Due to this ongoing pandemic of covid-19, Government of India on 13th may 2020 announced reduction in TDS and TCS rate by 25% of existing rates.
As per government’s estimation this measure will release Liquidity of Rs. 50,000 crores.
This reduction in rates shall be applicable from 14th may 2020 to 31st March 2021.

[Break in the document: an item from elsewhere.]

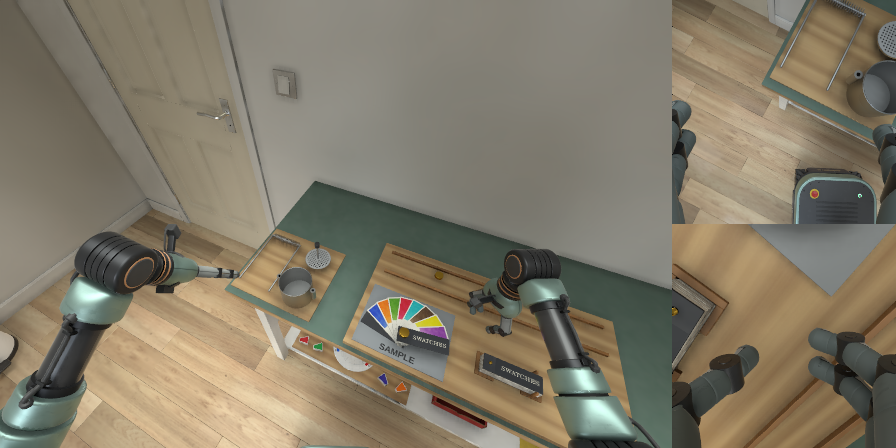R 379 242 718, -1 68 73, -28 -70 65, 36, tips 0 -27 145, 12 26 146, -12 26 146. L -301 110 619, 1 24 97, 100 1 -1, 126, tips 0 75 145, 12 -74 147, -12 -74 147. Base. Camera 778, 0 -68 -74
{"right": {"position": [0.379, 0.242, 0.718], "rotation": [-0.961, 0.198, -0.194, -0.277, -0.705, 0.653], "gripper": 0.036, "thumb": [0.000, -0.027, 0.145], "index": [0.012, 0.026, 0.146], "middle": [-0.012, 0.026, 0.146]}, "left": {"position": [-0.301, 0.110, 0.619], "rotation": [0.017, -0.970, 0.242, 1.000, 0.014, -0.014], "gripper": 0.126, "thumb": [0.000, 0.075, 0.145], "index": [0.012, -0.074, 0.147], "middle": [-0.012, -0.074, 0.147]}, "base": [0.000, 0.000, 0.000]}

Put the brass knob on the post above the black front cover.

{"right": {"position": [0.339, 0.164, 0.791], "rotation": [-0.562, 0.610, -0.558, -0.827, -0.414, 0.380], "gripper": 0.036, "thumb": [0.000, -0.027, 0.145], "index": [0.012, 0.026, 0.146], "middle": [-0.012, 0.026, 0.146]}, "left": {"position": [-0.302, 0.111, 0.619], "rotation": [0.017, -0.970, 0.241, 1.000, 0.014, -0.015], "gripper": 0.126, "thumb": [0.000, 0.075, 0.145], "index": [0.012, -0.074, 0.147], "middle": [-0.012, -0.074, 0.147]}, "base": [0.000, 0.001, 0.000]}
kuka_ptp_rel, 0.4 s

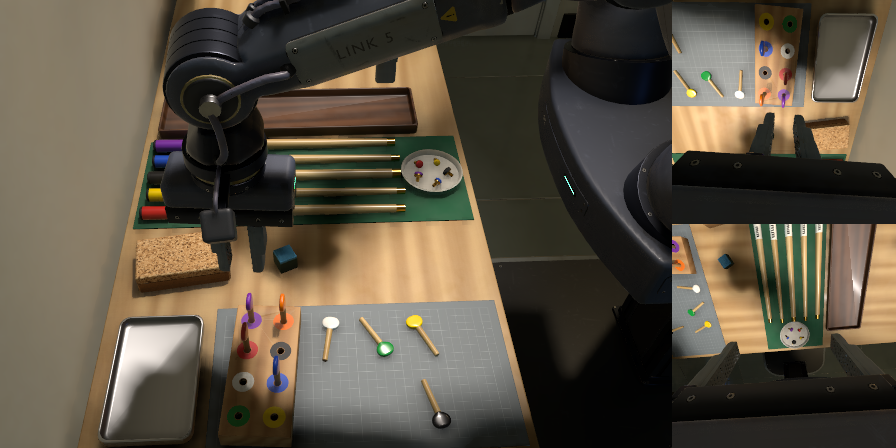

Payment for contract, professional fees, interest, rent, etc. shall be eligible for this reduced rate of TDS.
Note: Salaried employees are not covered and accordingly, their TDS will be deducted as per normal provisions.
This step was taken to provide immediate working capital or liquidity to the persons but it doesn’t mean that final tax liability of an assessee at the time of filing ITR will get reduce.

For Example:
Mr. A is professional service provider, having turnover during the year Rs. 10 Lakhs.
TDS under normal rate @ 10% is Rs. 1 Lakh
TDS at reduced rate will be @7.5% is Rs. 75,000/-

But on or before filing of his income tax return Mr. A has to pay Self-Assessment Tax u/s 140A of Income-tax Act, 1961. As his tax credit is reduced with the reduction in TDS rate which leads to increase in tax liability, to be paid in the form of Self-assessment tax.

Crux:
So, it can be said that the purpose of reduction in tax rate is to provide liquidity during the year to the assesses because of financial crisis emerged in the Covid 19 situation and not to reduce the revenue of the government.